3. We then calculate the zero of that function (that is, the starting height for which the force is zero.)
4. Then we NOTE the following CRITICAL FACT about the physical interpretation of that function: If the force we compute is positive or zero, everything is great. The car will never leave the track.(*) But if the force we compute is NEGATIVE, that does NOT mean the track exerts an upward force on the car! Instead, it means our original assumption was false: the car does not stay on the track in this situation. Something else happens, which requires a different model.

The mathematical function we have computed -- N as a function of h -- sometimes has a negative value. But the physical quantity we are thinking of -- the downward force on the car by the track, as a function of h -- never has a negative value. The actual physical quantity we care about is undefined(**) in the cases where the mathematical function would be negative. In those cases the car has already left the track by the time we would be computing the force.

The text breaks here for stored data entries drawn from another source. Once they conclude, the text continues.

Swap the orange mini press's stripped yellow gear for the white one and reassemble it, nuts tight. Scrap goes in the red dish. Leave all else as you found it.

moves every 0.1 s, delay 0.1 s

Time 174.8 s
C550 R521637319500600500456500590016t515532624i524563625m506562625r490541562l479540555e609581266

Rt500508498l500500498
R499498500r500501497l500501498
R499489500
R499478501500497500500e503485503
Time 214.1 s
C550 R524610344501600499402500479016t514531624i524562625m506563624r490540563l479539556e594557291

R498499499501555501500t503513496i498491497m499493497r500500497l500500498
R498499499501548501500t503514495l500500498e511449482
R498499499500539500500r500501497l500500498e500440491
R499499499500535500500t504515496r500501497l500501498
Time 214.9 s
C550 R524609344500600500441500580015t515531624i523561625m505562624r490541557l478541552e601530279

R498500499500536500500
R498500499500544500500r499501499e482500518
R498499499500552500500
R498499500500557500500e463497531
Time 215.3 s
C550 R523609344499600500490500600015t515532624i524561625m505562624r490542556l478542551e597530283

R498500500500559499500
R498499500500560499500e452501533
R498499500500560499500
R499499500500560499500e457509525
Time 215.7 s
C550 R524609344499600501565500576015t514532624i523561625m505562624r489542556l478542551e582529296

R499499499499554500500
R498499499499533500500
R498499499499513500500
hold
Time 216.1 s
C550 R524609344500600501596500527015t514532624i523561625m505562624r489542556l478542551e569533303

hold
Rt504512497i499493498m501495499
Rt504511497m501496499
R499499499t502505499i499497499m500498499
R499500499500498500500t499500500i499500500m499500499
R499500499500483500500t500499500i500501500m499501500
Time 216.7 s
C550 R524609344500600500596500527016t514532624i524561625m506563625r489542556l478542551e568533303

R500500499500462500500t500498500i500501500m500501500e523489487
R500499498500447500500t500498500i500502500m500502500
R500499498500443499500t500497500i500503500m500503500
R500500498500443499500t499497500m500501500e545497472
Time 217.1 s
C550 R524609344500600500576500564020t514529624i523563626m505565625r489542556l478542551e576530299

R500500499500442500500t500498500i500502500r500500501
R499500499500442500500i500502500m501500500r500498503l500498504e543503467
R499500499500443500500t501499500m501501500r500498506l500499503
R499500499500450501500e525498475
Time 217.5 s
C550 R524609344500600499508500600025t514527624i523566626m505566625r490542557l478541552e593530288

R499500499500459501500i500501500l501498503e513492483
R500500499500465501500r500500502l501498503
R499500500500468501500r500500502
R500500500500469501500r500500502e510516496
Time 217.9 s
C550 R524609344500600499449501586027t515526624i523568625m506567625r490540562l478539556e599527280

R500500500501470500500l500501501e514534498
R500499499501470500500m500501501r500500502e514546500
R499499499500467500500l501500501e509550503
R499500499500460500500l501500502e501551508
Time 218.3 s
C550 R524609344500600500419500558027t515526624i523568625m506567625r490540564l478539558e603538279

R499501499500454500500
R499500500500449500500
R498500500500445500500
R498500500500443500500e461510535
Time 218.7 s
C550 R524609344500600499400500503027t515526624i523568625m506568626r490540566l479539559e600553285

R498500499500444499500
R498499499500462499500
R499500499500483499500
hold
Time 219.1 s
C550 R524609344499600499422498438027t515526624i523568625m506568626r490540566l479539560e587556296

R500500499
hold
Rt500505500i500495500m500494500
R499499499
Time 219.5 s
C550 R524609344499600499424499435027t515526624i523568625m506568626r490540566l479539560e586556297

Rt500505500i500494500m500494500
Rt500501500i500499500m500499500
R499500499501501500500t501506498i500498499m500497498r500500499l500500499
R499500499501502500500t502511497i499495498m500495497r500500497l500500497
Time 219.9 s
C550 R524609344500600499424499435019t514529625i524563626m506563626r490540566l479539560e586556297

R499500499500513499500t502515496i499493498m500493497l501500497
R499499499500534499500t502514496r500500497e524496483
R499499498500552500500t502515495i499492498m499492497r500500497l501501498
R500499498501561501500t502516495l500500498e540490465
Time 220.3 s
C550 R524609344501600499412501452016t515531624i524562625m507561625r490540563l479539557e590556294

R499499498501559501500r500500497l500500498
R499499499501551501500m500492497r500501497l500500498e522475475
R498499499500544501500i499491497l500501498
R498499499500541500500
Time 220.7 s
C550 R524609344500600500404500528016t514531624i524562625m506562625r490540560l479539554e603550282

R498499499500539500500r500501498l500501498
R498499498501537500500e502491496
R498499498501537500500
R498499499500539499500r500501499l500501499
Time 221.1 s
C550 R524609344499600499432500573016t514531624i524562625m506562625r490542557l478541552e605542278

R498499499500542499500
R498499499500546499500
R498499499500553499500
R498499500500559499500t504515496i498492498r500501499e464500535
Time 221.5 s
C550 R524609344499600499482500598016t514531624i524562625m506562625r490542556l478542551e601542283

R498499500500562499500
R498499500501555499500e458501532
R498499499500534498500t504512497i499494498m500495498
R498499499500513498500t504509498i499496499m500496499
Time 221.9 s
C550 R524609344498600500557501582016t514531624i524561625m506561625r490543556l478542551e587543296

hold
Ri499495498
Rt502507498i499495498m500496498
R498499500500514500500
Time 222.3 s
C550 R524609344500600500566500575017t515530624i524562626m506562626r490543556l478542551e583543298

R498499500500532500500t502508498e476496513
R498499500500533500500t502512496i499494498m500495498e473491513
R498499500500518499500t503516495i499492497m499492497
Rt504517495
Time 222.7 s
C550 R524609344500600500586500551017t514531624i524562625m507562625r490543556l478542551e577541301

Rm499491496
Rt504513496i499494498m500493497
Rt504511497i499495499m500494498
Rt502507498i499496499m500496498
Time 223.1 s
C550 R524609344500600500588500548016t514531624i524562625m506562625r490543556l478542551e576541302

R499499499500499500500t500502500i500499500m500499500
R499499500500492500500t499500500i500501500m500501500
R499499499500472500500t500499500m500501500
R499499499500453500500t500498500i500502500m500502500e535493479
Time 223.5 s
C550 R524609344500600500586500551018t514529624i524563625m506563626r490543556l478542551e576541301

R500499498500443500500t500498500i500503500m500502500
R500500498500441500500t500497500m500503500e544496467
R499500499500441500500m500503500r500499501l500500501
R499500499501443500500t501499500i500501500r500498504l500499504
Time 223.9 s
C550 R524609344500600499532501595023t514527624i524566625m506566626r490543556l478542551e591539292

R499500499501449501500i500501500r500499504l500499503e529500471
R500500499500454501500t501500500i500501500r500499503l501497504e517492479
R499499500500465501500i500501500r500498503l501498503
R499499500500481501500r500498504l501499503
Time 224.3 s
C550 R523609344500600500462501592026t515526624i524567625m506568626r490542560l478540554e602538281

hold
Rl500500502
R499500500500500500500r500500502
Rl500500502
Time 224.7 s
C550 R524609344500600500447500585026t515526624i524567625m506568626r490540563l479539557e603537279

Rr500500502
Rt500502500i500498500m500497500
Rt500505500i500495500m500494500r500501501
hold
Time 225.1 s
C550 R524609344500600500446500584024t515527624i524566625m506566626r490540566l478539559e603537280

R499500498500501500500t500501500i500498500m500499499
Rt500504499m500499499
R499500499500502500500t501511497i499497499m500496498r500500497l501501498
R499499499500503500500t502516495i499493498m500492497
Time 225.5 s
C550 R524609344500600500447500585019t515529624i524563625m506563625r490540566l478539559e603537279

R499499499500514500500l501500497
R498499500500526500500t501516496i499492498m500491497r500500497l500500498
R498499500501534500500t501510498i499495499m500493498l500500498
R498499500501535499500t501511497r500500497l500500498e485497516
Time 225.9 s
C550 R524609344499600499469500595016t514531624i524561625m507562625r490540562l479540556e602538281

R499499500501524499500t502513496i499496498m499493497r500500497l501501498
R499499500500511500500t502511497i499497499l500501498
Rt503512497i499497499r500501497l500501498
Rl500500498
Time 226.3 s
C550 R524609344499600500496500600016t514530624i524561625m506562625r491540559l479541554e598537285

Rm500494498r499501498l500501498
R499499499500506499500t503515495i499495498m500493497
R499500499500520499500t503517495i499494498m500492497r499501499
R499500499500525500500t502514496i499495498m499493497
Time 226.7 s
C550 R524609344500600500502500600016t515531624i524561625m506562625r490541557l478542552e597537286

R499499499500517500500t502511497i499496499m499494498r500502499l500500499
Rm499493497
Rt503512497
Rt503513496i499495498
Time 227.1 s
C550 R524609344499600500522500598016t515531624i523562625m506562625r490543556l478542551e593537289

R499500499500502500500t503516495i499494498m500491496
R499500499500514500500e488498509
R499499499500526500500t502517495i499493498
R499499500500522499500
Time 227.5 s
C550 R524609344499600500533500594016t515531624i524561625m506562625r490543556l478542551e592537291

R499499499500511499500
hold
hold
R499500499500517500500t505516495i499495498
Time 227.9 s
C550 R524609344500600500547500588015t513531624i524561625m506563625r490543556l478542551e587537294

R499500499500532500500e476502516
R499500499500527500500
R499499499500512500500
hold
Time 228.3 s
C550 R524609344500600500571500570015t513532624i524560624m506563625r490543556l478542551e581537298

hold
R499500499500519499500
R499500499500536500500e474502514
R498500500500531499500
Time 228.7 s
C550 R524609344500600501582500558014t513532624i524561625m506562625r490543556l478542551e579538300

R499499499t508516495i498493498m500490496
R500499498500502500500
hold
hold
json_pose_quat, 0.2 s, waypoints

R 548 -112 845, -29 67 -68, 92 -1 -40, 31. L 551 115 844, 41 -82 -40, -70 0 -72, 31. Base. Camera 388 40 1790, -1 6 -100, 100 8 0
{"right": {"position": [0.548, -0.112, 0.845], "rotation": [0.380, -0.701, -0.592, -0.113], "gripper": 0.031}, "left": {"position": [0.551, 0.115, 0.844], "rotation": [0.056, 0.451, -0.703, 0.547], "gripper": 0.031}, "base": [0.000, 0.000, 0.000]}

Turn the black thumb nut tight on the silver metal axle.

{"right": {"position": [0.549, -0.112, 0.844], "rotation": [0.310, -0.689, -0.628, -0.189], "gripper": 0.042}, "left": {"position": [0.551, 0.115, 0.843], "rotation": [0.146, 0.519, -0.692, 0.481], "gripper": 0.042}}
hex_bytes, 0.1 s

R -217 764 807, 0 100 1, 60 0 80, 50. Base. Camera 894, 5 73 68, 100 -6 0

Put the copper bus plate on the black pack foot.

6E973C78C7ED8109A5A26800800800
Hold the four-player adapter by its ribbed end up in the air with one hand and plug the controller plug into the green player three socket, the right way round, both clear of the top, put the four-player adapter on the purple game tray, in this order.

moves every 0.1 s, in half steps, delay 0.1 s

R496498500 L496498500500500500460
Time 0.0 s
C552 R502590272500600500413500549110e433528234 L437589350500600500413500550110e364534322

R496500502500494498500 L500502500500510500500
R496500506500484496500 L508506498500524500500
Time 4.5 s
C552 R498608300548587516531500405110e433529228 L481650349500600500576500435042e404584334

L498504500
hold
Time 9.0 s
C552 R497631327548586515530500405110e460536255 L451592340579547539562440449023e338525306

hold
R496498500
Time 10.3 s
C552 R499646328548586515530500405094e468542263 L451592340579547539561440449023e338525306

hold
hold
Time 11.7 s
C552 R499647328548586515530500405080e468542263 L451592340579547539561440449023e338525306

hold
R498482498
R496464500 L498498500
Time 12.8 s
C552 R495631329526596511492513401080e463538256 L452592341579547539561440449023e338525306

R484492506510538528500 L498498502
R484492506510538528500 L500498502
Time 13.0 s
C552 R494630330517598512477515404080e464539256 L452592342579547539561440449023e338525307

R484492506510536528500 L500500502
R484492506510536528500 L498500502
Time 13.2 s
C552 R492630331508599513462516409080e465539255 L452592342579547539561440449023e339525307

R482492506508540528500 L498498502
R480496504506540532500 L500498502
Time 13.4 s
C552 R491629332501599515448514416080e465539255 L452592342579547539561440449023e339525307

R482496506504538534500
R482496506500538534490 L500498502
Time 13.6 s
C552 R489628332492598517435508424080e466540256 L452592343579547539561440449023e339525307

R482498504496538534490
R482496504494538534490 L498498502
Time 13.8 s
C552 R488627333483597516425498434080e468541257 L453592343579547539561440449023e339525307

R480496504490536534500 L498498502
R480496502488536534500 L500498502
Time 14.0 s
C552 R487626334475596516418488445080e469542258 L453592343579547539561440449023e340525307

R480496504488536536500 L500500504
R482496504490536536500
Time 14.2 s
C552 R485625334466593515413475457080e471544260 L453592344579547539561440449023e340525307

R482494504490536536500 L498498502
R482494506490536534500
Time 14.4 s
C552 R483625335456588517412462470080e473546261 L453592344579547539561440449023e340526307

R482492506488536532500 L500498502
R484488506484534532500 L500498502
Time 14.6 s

This kind of general approach to physics problems is not uncommon -- make an assumption, do some math under that assumption, then check at the end whether our assumption was valid -- so I hope I have shed some light on it here.

(*) This depends on another assumption which the solution does state, and which I am taking for granted: The highest point of the loop is the "most difficult". The car will make it all the way around the loop if and only if it makes it past the highest point without leaving the track.

(**) Well, you could plausibly argue that it's zero, since when the car and the track are not in contact the force exerted is obviously zero. But I think it's better to think of the quantity we're looking at as being something like "the force exerted in the model we're looking at", and call it undefined in cases where the model we're looking at just doesn't match reality. In any case this doesn't affect the main point, that the mathematical function we've calculated only reflects the physical quantity of interest over the range where our model is valid.

Here is an answer that fully address the conceptual issue.

The point is simply that in order for something to go around in a circle with radius $r$, at every point where it has speed $v$ (in the reference frame where the circle is stationary) it must simultaneously have acceleration $v^2/r$ towards the centre of the circle. If that fails at any point, then it will not continue going in that circle!

An ideal roller coaster car has only two things that cause it to accelerate, namely gravity and the track. We assume gravitational acceleration is just a constant $g$ downwards. If the car is on the circular track at angle $t$ from the topmost point, then gravity contributes $g·cos(t)$ acceleration towards the centre of the circle. If $g·cos(t) ≤ v^2/r$, then the track must provide the remaining acceleration towards the centre of the circle to keep the car on the circle, and it indeed can! If however $g·cos(t) > v^2/r$, then gravity is providing more acceleration towards the circle centre than needed to keep the car on the circle, and the track must pull the car away from the circle centre if you want the car to stay on the circle, which is impossible if the track can only exert a force towards the car.

This should address both the conceptual difficulty as well as explain rigorously why the 'worst case' is at the top of the circle if we ignore friction. Firstly, $g·cos(t) ≤ g$ with equality at $t=0$, so the acceleration towards the circle centre due to gravity is greatest when $t = 0$. Secondly, if the car remains on the circle, then the car's speed is lower when it is higher up because the track's force on it is perpendicular to its trajectory and hence does not change its speed, but gravity slows it down when going up and speeds it up when going down. Thus the acceleration required for the car to remain on the circle is least at the top.